The *built-in soft-error resilience* (BISER) technique proposed in [4,5,9] has demonstrated its effectiveness in correcting logic soft errors during system operation. BISER reuses the scan portion of a basic scan flip-flop or the scanout portion of a scanout flip-flop to reduce area overhead. The scan portion includes a slow scan chain, while the scanout portion includes a debug chain.

Fig. 1 shows a BISER cell using a Muller C-element for mitigating SEUs in the latches. This BISER cell consists of a system flip-flop and a scan portion, each of which contains a two-port D latch ( $PH_1$  and LA) and a one-port D latch ( $PH_2$  and LB). The data signal D present in the system flip-flop which connects to the 1D data port of latch  $PH_2$  further connects to the 2D data port of latch LA. The functional clock CLK present in the system flip-flop which drives latches  $PH_2$  and  $PH_1$  further drives latches LA and LB in the scan portion through the additions of an OR gate and an AND gate. In so doing, the cell operates in three modes: test mode, system mode, and economy mode.

In test mode, *TEST* is set to 1, and the C-element acts as an inverter for latch  $PH_1$  output  $O_1$ . During shift operation, a test vector is shifted into latches *LA* and *LB* by alternately applying clocks *SCA* and *SCB* while keeping *CAPTURE* and *CLK* at 0. Then, the *UPDATE* clock is applied to move the content of *LB* to *PH*<sub>1</sub>. As a result, a test vector is written into the system flip-flop. During capture operation, *CAPTURE* is first set to 1, and then the functional clock *CLK* is applied which captures the circuit response to the test vector into the system flip-flop and the scan portion simultaneously. The circuit response is then shifted out by alternately applying clocks *SCA* and *SCB* again.



Figure 1: A BISER cell for test and error resilience [4].

**In system mode**, *TEST* is set to 0, and the C-element acts as a hold-state comparator. The function of the C-element is shown in Table 1.

Table 1: C-element Truth Table

| <i>O</i> <sub>1</sub> | <i>O</i> <sub>2</sub> | Q                       |
|-----------------------|-----------------------|-------------------------|
| 0                     | 0                     | 1                       |
| 1                     | 1                     | 0                       |
| 0                     | 1                     | Previous value retained |
| 1                     | 0                     | Previous value retained |

When inputs  $O_1$  and  $O_2$  are unequal, the output of the Celement keeps its previous value. During this mode, a 0 is applied to the SCA, SCB, and UPDATE signals, and a 1 is applied to the CAPTURE signal. This converts the scan portion into a master-slave flip-flop that operates as a shadow of the system flip-flop. That is, whenever the functional clock CLK is applied, the same logic value is captured into both the system flip-flop and the scan portion. When CLK is 0, the outputs of latches  $PH_1$  and LB hold their previous logic values. If a soft error occurs either at  $PH_1$  or at LB,  $O_1$  and  $O_2$  will have different logic values.

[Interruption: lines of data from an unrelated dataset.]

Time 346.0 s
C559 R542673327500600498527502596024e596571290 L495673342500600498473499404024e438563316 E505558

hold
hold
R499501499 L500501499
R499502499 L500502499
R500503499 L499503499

When *CLK* is 1, the outputs of latches  $PH_2$  and *LA* hold their previous logic values, and the logic values drive  $O_1$  and  $O_2$ , respectively. If a soft error occurs either at  $PH_2$  or at LA,  $O_1$  and  $O_2$  will have different logic values. In both cases, unless such a soft error occurs after the correct logic value passes through the C-element and reaches the keeper, the soft error will not propagate to the output O and the keeper will retain the correct value at O.

**In economy mode**, *CAPTURE* is set to 0 and the scan clock *SCB* is forced to 1 [5]. The power in the scan portion is completely shut off. This mode turns off softerror protection to enable reuse of the same core for applications, such as cell phones, where error protection may not be required or power saving is more important.

The beauty of this technique is that the BISER design has self-correction capability. Each BISER cell can still function as a normal scan cell in test mode. Once the chip is in normal operation, it can be configured in soft-error resilience mode and no errors which can be detected and corrected will propagate any further than the C-element. There are no new routing and new control signals to be added other than the existing scan control signals. Another important attribute of this technique is that it is applicable for any latch-based or flip-flop-based logic design.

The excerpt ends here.